Times and Seasons

To every thing there is a season, and a time to every purpose under heaven. Ecclesiastes 3:1

I can not do everything all at once, no matter how much I might like to. I only have space for two or three large things in my life at one time. Howard and the kids always get first priority. Housekeeping, Schlock work, and writing rotate through the large slots I have left. Other smaller things fit into the gaps between the big ones. Lately, it has been all I could do to get the Schlock work done while still meeting the emotional/physical needs of my family. I can’t berate myself for this because I was honestly working at capacity. But I am left with stories I haven’t touched in three weeks and a house in dire need of organization.

I’ve always worked under the theory that if I put the most important things first, then I’ll be satisfied with myself. I believe this to be true. But how do I decide what is most important? How do I decide if it is the right season for a particular pursuit? And what if the thing I want the most, is less important than the other things?

Howard and the kids come first. Always. If they need me everything else gets dropped.

The work I do on the Schlock books is critical. The books would not get mailed if I did not handle it. This most recent book would not exist at all if I had not stepped in to do some of the layout work. For the next book I’ll be doing all of the layout work. Since the books pay our bills, this work is really important. Usually there are gaps in the busy times for book work, but we need to put out the next book fast. We’re hoping to have it out in February. This means that for the next several months I’ll be working on schlock stuff daily. I enjoy working on Schlock. I love being able to make a tangible contribution to maintaining this lifestyle that we love. But all the work on Schlock books necessarily displaces other things and for the next few months it is high priority.

Housework seems like it can be neglected, that it doesn’t have to be a high priority. Unfortunately neglecting the housework quickly results in chaos. When our house is a mess we are all more cranky and less able to do other things. Keeping the house clean enables everything else and so I have to get it done. What I haven’t been doing well, is leveraging the kids against this task. This isn’t just my job, this belongs to us all. I just need to figure out how to get them to help with a minimum energy expenditure from me.

In the end, this post is really about the lack of writing in my life lately. I’ve been blogging, but not writing fiction. I haven’t been writing because when I look logically at the things which I need to do, writing gets pushed so low on the importance scale that there is no time left for it. After all, my writing does not contribute to the running of the household. In fact usually the writing is done at the expense of something else which does directly contribute. I have so many things in my life, that logic tells me I should put the writing on hold for awhile longer. It can wait. …Only I don’t want it to wait. It is the one thing in my life that is truly mine. My writing is not important to the household, but it is important to me. It grieves me to see it languish.

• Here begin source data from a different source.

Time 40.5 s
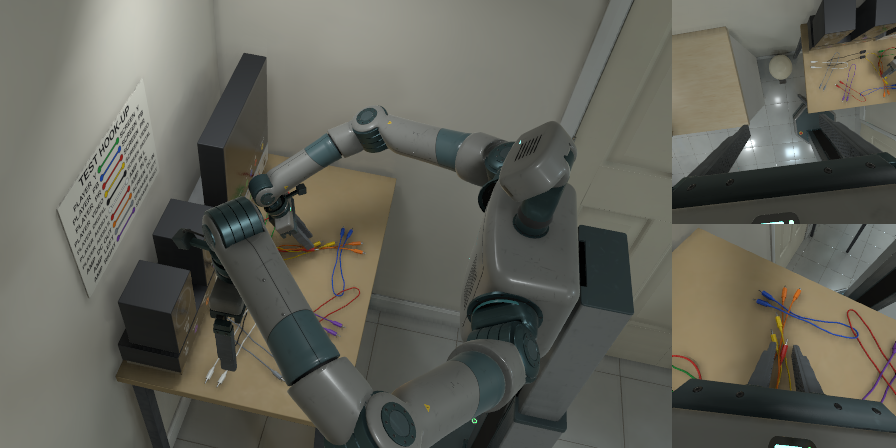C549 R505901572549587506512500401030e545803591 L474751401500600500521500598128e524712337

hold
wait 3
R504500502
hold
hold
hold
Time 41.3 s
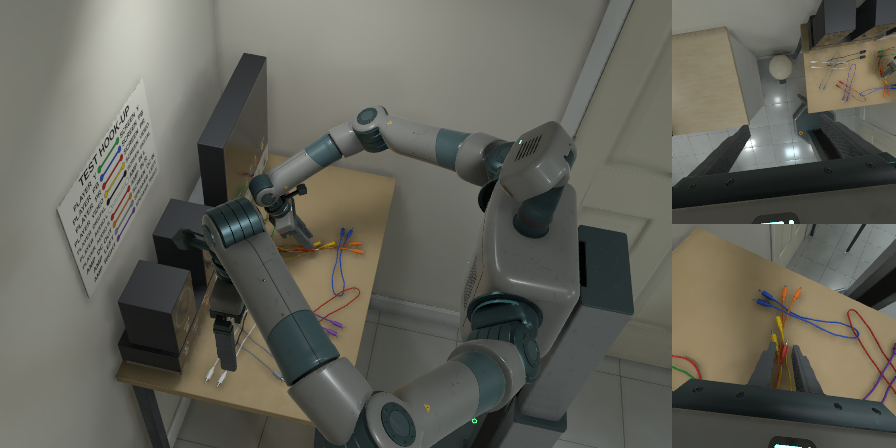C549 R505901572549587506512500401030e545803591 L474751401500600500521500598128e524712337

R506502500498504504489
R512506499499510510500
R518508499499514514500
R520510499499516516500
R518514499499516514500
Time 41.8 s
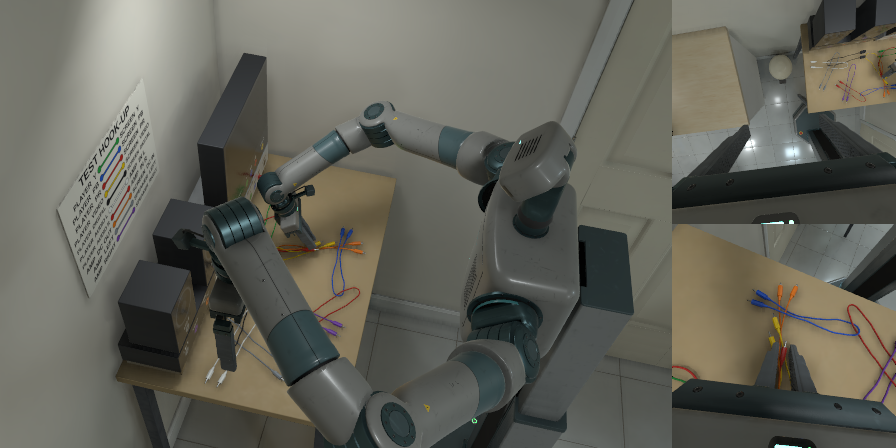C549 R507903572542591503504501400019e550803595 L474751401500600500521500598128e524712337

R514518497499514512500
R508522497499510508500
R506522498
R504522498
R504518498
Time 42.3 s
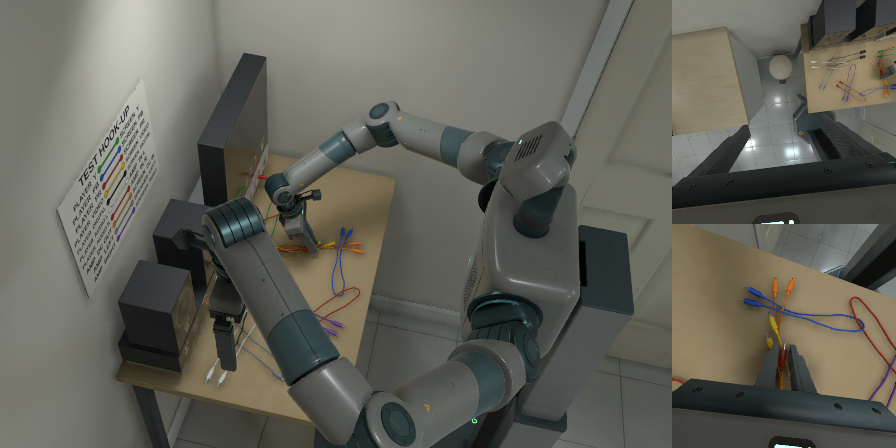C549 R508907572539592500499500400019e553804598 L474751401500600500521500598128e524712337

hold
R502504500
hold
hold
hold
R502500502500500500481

As a member of the household, my dreams and goals and aspirations should have importance. As the household manager I know that my things are the easiest to interrupt or put on hold. My desire to write is constantly weighed against the needs of Howard and the kids. (They always come first, remember.) So when I have a space of time, I have to decide whether dishes or writing is more important. I am going to have few spaces in the next 6 months. I wonder if I will get any writing done at all. I want to. I want to send my words out where they can affect the lives of others. But I am left wondering how my words can possibly be good enough to do that, when they are consistently labelled as less important than doing the dishes.

(Note: All the devaluation of my writing is happening inside my own head. Howard and the kids all believe in it and support it fully.)

For every thing there is a season and a time for every purpose under heaven.

Am I trying to make it the season for me to be an author when it is not so? Is writing fiction even the correct use for the gifts I have been given? I’ve been given so much. The only way to repay that, is to do what I can to make the world a better place. Am I going about it the way that I should be? Or perhaps I’m all at sea because I am supposed to be writing and I haven’t been. I like that answer. I want that one to be true. But I am cautious to accept it, precisely because my longing for it to be true is so strong.

Times and Seasons

Ebbs and Flows

I’ve had fallow months before, times when I did not write. Usually they are followed by a burst of creative energy where the writing pushes other things aside. I think I’m about due for that. Then all this fretting will be for naught.